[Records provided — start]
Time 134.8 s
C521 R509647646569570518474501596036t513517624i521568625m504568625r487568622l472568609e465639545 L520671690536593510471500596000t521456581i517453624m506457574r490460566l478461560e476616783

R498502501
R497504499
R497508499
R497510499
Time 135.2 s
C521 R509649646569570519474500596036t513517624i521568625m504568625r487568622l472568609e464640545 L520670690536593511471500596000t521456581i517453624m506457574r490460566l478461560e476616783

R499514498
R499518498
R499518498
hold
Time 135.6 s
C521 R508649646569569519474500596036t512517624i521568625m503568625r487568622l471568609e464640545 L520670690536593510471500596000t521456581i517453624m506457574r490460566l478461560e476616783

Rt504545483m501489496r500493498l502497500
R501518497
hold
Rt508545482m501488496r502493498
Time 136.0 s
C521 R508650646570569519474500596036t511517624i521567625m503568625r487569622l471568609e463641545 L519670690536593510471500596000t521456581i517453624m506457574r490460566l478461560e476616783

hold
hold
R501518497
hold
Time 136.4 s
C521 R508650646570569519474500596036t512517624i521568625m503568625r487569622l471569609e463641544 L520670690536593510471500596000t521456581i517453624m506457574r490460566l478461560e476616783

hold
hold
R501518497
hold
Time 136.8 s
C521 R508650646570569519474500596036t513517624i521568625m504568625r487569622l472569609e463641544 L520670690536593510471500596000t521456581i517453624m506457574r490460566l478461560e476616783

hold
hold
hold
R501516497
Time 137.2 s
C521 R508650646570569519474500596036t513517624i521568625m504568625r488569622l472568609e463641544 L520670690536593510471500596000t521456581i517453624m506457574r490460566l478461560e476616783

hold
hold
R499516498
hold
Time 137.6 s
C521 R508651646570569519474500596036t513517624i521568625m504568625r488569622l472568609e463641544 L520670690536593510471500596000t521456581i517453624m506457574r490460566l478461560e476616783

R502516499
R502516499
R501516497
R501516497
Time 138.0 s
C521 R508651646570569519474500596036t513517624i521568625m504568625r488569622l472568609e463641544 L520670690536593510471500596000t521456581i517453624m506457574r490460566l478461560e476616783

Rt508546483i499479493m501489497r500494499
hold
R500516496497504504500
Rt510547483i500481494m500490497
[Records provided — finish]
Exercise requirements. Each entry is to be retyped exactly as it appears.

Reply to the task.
Time 134.8 s
C521 R509647646569570518474501596036t513517624i521568625m504568625r487568622l472568609e465639545 L520671690536593510471500596000t521456581i517453624m506457574r490460566l478461560e476616783

R498502501
R497504499
R497508499
R497510499
Time 135.2 s
C521 R509649646569570519474500596036t513517624i521568625m504568625r487568622l472568609e464640545 L520670690536593511471500596000t521456581i517453624m506457574r490460566l478461560e476616783

R499514498
R499518498
R499518498
hold
Time 135.6 s
C521 R508649646569569519474500596036t512517624i521568625m503568625r487568622l471568609e464640545 L520670690536593510471500596000t521456581i517453624m506457574r490460566l478461560e476616783

Rt504545483m501489496r500493498l502497500
R501518497
hold
Rt508545482m501488496r502493498
Time 136.0 s
C521 R508650646570569519474500596036t511517624i521567625m503568625r487569622l471568609e463641545 L519670690536593510471500596000t521456581i517453624m506457574r490460566l478461560e476616783

hold
hold
R501518497
hold
Time 136.4 s
C521 R508650646570569519474500596036t512517624i521568625m503568625r487569622l471569609e463641544 L520670690536593510471500596000t521456581i517453624m506457574r490460566l478461560e476616783

hold
hold
R501518497
hold
Time 136.8 s
C521 R508650646570569519474500596036t513517624i521568625m504568625r487569622l472569609e463641544 L520670690536593510471500596000t521456581i517453624m506457574r490460566l478461560e476616783

hold
hold
hold
R501516497
Time 137.2 s
C521 R508650646570569519474500596036t513517624i521568625m504568625r488569622l472568609e463641544 L520670690536593510471500596000t521456581i517453624m506457574r490460566l478461560e476616783

hold
hold
R499516498
hold
Time 137.6 s
C521 R508651646570569519474500596036t513517624i521568625m504568625r488569622l472568609e463641544 L520670690536593510471500596000t521456581i517453624m506457574r490460566l478461560e476616783

R502516499
R502516499
R501516497
R501516497
Time 138.0 s
C521 R508651646570569519474500596036t513517624i521568625m504568625r488569622l472568609e463641544 L520670690536593510471500596000t521456581i517453624m506457574r490460566l478461560e476616783

Rt508546483i499479493m501489497r500494499
hold
R500516496497504504500
Rt510547483i500481494m500490497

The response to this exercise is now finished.